By Mary Elizabeth Williams

Senior Writer

Published May 9, 2021 10:00AM (EDT)

Lock of hair with purple ribbon and a locket necklace (Getty Images)
Lock of hair with purple ribbon and a locket necklace (Getty Images)

As far as unsolicited pics men have sent me go, this had to be the worst. On a recent Sunday afternoon, my spouse went to his mother's home to dig out some paperwork and do a little maintenance. That's where he was when he sent me the photograph. It was of his hand. It was cupping, by my count, over two dozen teeth. Teeth of varying sizes and shades. Canines and molars and incisors. Teeth that will haunt my nightmares henceforth.

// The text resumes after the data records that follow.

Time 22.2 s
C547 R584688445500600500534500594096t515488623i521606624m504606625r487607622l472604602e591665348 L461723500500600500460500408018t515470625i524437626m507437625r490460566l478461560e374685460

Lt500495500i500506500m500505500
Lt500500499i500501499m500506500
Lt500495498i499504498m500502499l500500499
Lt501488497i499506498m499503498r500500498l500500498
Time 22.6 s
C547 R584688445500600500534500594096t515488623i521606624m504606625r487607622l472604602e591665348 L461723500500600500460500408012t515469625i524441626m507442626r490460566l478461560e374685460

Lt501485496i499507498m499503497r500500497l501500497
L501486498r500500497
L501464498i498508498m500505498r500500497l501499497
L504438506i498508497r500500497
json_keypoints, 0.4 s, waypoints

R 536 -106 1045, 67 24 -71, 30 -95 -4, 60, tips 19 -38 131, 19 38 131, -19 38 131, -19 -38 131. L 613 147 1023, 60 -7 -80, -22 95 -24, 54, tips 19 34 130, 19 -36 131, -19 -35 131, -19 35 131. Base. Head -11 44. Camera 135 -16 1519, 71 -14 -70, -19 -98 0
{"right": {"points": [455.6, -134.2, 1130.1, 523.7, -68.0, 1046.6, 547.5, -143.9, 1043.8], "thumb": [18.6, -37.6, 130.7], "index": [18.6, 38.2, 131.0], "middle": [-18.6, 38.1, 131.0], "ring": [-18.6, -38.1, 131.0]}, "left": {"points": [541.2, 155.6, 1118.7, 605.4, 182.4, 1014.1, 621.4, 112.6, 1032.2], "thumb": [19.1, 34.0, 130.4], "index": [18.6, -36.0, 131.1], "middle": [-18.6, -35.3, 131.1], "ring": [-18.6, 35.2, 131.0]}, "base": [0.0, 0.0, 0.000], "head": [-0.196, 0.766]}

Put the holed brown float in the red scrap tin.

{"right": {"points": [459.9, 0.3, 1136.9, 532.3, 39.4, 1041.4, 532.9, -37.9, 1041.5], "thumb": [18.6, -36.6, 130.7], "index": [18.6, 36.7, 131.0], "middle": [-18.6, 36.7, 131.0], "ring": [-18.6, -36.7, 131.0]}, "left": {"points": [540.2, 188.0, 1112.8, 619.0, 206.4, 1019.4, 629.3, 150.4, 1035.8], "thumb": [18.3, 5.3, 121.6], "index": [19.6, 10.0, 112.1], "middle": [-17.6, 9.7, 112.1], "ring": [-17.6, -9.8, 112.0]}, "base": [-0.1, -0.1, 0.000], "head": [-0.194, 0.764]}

After a little light screaming, I quickly made like Naomi Watts in "The Ring" and shared the image widely among my friend group, hoping to dispel its curse. Naturally, there was plenty of validation of my horror. But there was also a surprising amount of recognition in there. "My mom had teeth in her jewelry box. Plus some hair!" one friend texted back. Another replied, "My mom kept her collection in a pill box."

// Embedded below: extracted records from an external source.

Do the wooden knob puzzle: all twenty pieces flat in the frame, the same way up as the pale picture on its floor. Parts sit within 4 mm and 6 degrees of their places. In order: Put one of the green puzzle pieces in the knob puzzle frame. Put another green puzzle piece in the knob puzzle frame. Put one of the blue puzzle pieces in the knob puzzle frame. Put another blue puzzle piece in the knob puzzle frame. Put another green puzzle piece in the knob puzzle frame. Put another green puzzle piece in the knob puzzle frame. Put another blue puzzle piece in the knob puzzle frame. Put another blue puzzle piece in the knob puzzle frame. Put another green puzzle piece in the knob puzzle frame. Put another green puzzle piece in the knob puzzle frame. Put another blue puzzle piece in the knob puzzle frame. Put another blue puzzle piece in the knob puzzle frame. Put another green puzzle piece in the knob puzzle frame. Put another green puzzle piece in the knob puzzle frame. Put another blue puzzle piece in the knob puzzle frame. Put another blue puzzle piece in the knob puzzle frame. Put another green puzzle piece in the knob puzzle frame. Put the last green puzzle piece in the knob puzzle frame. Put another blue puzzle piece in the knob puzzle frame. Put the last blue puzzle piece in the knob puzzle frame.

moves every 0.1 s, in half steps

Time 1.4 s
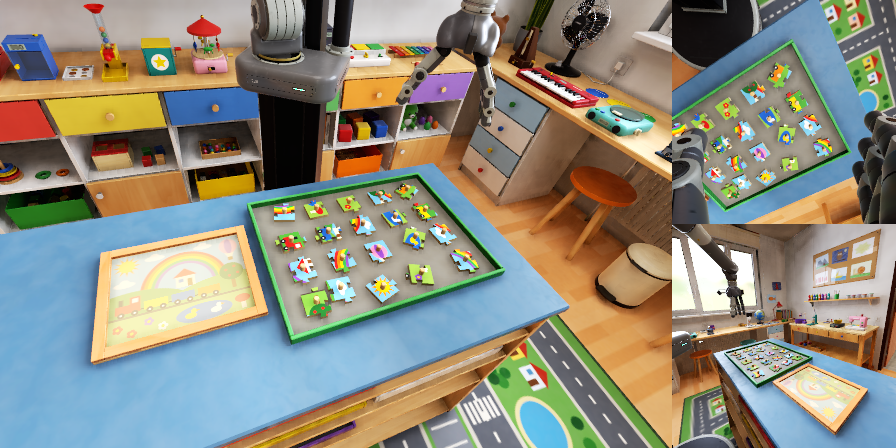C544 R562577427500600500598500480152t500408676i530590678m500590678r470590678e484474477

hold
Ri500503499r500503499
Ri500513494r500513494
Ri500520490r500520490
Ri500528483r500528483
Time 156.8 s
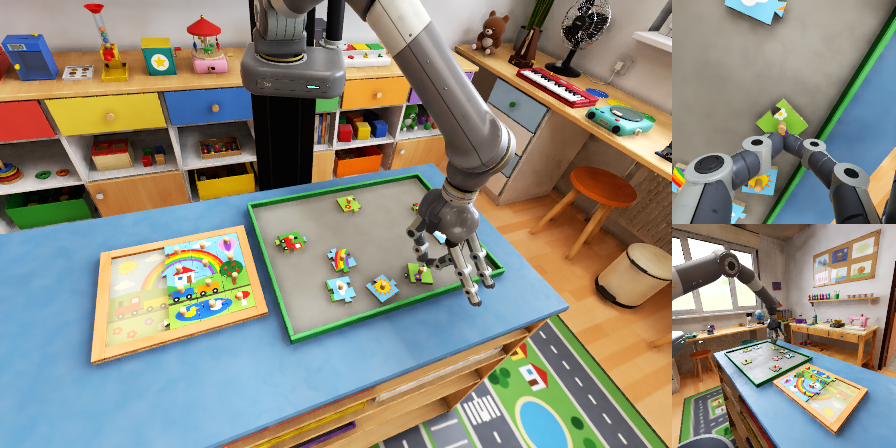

Pause for a moment here to consider how many of our beloved moms and grandmoms across this land of ours are, this Mother's Day, harboring entire collections of human teeth.

Clearly channeling the zeitgeist, mother-of-four Victoria Beckham revealed last week to her Instagram followers that her youngest had just had a visit from the tooth fairy, and asked, "What do all the mummies and daddies do with all the collected teeth? I've got an entire bucket full of all my kids' teeth. What do we do with them?" I still don't know what to make of it that the most harrowing phrase I have ever read — "entire bucket of full of teeth" — originated not from Stephen King but a Spice Girl. But I do have to ask, hey, fellow moms. Are you okay? 

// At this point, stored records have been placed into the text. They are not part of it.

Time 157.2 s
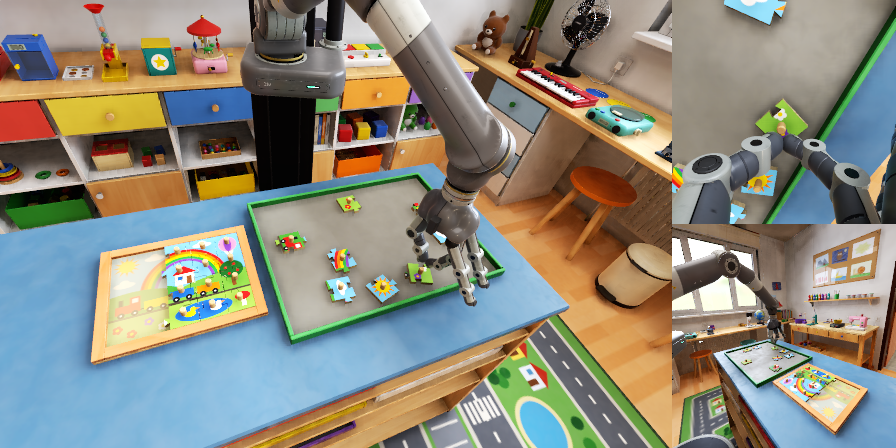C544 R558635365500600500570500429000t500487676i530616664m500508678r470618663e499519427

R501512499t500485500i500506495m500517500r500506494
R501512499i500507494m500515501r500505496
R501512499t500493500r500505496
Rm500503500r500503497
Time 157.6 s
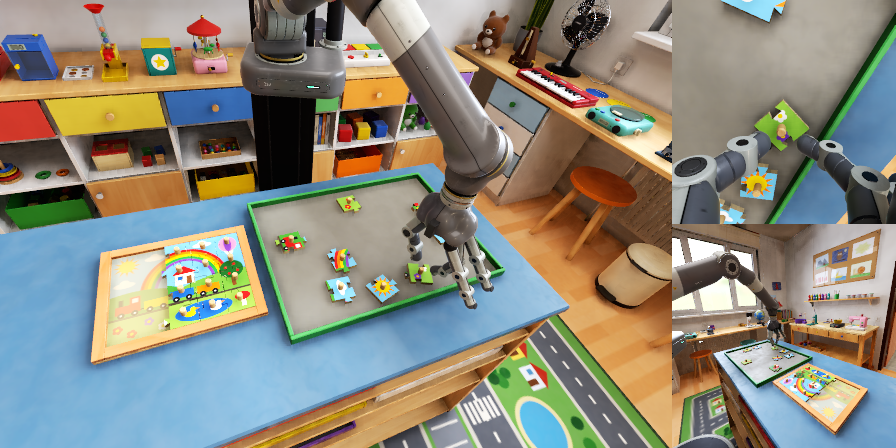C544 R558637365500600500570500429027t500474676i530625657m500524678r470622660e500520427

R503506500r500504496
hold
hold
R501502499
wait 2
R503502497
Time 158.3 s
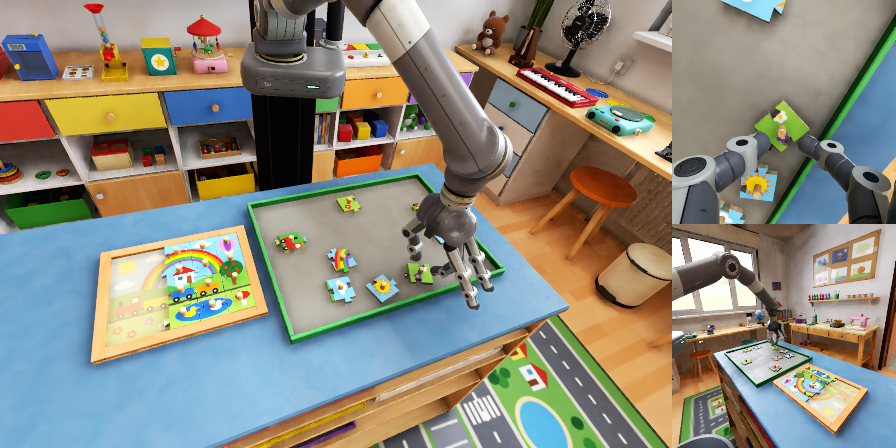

There are, I confess, a few discarded body parts in my own private vaults. I have, in a small blue container my old dentist used to give clients for just such occasions, all four of my (gnarly, freakishly large) wisdom teeth. I have, in separate Ziploc baggies, the first two baby teeth both of my daughters lost. I have a curl of hair from my firstborn's first haircut but my not my second's, because younger children always get neglected like that. That, to me, feels like a sufficient amount of corporeal detritus. As far as I know, neither my mother nor grandmother ever had any secret stashes of teeth or hair. Maybe we're just not a teeth keeping kind of clan.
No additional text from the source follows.